Christel House Academy today was the first school to push back on its grade when it received an F after more than five years of A grades. School officials said their data showed more than 90 percent of students whose grades went from passing to failing had faced online testing trouble. About 40 percent of Christel House’s test takes faced online glitches, but the school’s appeal was denied.

State board member Dan Elsener said the school could now appeal to the state board.

“There’s some reason there’s an anomaly here,” he said. “There’s a whole cohort of schools that don’t like the grades they got because of testing interruptions.”

Elsner said there was little the board could do but approve the grades, despite concerns they might not be accurate for all schools, because an outside consultant determined that very few students were so affected by the glitches that their tests were invalid. That’s the only advice they have to go on, Elsener said.

State Superintendent Glenda Ritz said the education department doubled checked the data, going student-by-student to be certain any tests that should have been invalidated were not included in the school’s results. If all of the scores counted toward the grade were valid, then the state must affirm the grade, she said.
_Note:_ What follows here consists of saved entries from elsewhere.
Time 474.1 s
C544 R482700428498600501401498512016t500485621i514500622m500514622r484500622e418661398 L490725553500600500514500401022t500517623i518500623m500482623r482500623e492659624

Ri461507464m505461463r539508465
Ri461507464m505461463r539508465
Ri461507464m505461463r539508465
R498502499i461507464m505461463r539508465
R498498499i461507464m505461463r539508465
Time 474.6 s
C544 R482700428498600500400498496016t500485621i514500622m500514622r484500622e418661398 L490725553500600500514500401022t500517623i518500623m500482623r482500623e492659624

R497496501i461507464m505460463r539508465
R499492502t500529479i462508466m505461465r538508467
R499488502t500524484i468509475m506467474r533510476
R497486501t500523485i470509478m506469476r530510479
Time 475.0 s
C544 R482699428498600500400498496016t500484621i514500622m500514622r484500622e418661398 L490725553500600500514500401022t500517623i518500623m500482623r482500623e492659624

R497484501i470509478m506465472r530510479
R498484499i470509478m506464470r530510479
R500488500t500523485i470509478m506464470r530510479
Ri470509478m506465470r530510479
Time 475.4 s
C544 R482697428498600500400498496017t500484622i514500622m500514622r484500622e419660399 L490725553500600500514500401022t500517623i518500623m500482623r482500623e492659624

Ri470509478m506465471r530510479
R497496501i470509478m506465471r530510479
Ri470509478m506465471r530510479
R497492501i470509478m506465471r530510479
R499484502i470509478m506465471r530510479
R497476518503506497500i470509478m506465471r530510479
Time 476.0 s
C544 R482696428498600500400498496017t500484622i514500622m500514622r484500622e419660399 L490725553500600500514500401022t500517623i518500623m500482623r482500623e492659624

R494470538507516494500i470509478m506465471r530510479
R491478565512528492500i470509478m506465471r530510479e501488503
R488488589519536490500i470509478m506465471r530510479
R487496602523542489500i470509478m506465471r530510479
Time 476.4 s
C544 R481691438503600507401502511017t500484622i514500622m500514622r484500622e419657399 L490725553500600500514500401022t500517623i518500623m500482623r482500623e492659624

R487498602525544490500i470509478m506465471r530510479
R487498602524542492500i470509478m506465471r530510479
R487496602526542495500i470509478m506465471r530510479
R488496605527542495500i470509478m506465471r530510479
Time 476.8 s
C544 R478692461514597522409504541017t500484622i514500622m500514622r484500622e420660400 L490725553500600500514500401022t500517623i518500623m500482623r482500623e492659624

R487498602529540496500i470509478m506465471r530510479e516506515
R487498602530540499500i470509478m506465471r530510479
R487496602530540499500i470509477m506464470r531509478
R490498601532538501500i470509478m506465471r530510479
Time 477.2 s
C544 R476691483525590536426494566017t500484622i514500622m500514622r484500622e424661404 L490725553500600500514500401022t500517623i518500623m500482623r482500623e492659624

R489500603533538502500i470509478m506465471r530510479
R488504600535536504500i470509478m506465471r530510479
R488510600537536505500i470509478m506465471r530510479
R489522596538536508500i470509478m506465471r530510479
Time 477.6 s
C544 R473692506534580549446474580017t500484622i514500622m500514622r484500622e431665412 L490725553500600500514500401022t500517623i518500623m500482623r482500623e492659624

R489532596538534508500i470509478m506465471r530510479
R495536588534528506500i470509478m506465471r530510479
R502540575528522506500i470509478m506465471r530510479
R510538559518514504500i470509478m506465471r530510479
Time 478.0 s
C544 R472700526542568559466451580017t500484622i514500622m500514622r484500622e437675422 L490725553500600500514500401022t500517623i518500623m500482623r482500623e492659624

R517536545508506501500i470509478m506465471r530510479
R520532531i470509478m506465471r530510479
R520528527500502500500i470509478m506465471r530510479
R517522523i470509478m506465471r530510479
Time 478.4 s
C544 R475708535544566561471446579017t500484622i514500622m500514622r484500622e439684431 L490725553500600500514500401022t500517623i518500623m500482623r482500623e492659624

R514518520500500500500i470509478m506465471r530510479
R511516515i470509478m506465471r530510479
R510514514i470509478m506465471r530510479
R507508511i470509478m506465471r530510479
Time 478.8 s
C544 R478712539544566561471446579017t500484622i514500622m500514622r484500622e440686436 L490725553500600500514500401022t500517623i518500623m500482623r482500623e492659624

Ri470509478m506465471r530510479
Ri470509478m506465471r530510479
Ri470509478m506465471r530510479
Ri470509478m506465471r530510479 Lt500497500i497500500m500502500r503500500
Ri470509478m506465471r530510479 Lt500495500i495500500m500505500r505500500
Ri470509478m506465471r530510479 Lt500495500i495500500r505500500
Claire Fiddian-Green of the Center for Education and Career Innovation, an education agency created by Gov. Mike Pence that has often been at odds with Ritz, this time backed her up.

“I’m comfortable they conducted a thorough process with all the right steps,” Fiddian-Green said.

Yet, there is every reason to believe student scores can be affected by unexpected interruptions, said Cynthia Roach, director of research, evaluation and assessment for Indianapolis Public Schools. Just 1,400 tests were invalidated because the state’s consultant determined they were adversely affected, but Roach believes there were probably more students who should have had higher scores.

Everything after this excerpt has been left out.